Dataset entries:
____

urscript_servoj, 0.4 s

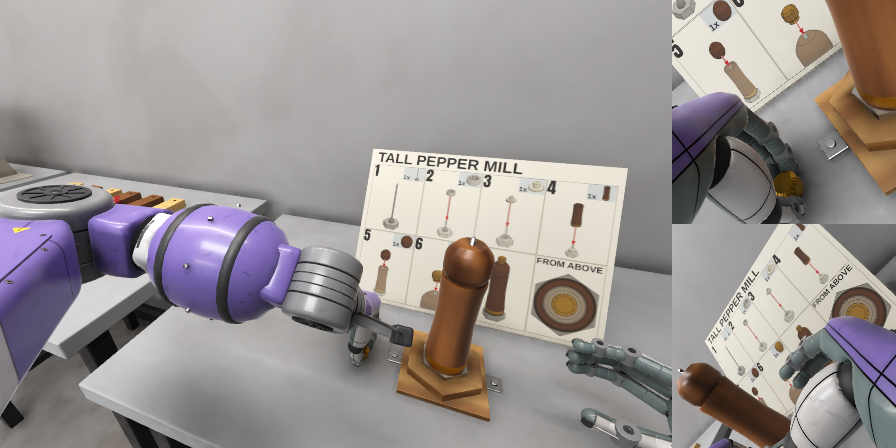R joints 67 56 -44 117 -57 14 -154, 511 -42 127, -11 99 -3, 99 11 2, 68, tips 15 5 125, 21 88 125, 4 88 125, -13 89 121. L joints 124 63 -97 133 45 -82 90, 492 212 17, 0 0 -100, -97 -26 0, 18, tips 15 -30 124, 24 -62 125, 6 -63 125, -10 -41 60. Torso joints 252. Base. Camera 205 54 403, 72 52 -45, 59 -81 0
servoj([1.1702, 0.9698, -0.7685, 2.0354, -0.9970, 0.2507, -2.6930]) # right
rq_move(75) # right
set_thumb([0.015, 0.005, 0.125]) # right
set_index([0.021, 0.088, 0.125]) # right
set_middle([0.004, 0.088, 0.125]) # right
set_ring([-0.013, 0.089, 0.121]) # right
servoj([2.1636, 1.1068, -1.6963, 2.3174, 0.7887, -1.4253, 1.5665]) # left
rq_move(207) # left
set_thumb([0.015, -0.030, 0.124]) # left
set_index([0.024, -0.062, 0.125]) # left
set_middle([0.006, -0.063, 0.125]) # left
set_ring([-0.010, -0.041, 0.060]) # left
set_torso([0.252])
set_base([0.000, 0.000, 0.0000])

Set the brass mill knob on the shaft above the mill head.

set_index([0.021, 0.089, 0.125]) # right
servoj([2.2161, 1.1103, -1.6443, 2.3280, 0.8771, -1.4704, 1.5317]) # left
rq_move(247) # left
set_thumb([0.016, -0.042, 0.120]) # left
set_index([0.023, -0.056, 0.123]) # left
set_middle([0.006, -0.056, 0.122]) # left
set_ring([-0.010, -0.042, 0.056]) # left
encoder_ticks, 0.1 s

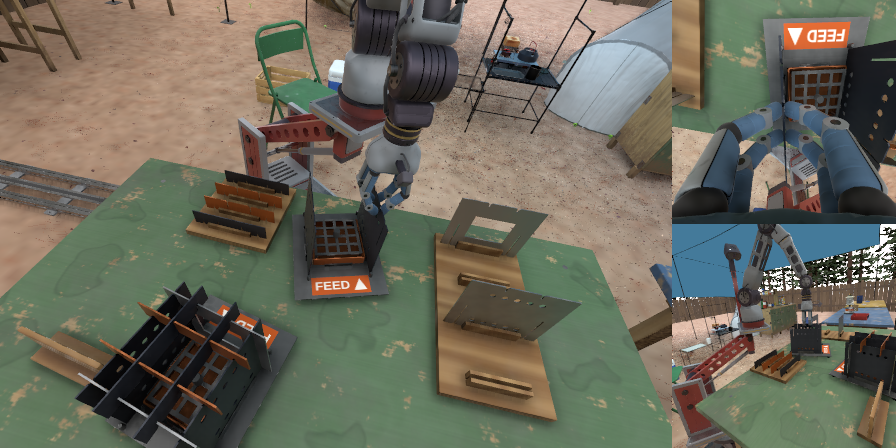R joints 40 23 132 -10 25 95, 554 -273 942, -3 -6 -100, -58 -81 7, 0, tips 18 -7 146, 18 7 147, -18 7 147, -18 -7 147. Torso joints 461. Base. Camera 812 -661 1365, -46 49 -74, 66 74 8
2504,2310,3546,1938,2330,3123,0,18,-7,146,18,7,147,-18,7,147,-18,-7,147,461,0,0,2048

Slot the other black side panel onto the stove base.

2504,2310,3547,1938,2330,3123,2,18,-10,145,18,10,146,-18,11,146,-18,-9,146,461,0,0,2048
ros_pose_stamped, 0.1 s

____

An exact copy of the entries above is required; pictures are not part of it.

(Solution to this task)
urscript_servoj, 0.4 s

R joints 67 56 -44 117 -57 14 -154, 511 -42 127, -11 99 -3, 99 11 2, 68, tips 15 5 125, 21 88 125, 4 88 125, -13 89 121. L joints 124 63 -97 133 45 -82 90, 492 212 17, 0 0 -100, -97 -26 0, 18, tips 15 -30 124, 24 -62 125, 6 -63 125, -10 -41 60. Torso joints 252. Base. Camera 205 54 403, 72 52 -45, 59 -81 0
servoj([1.1702, 0.9698, -0.7685, 2.0354, -0.9970, 0.2507, -2.6930]) # right
rq_move(75) # right
set_thumb([0.015, 0.005, 0.125]) # right
set_index([0.021, 0.088, 0.125]) # right
set_middle([0.004, 0.088, 0.125]) # right
set_ring([-0.013, 0.089, 0.121]) # right
servoj([2.1636, 1.1068, -1.6963, 2.3174, 0.7887, -1.4253, 1.5665]) # left
rq_move(207) # left
set_thumb([0.015, -0.030, 0.124]) # left
set_index([0.024, -0.062, 0.125]) # left
set_middle([0.006, -0.063, 0.125]) # left
set_ring([-0.010, -0.041, 0.060]) # left
set_torso([0.252])
set_base([0.000, 0.000, 0.0000])

Set the brass mill knob on the shaft above the mill head.

set_index([0.021, 0.089, 0.125]) # right
servoj([2.2161, 1.1103, -1.6443, 2.3280, 0.8771, -1.4704, 1.5317]) # left
rq_move(247) # left
set_thumb([0.016, -0.042, 0.120]) # left
set_index([0.023, -0.056, 0.123]) # left
set_middle([0.006, -0.056, 0.122]) # left
set_ring([-0.010, -0.042, 0.056]) # left
encoder_ticks, 0.1 s

R joints 40 23 132 -10 25 95, 554 -273 942, -3 -6 -100, -58 -81 7, 0, tips 18 -7 146, 18 7 147, -18 7 147, -18 -7 147. Torso joints 461. Base. Camera 812 -661 1365, -46 49 -74, 66 74 8
2504,2310,3546,1938,2330,3123,0,18,-7,146,18,7,147,-18,7,147,-18,-7,147,461,0,0,2048

Slot the other black side panel onto the stove base.

2504,2310,3547,1938,2330,3123,2,18,-10,145,18,10,146,-18,11,146,-18,-9,146,461,0,0,2048
ros_pose_stamped, 0.1 s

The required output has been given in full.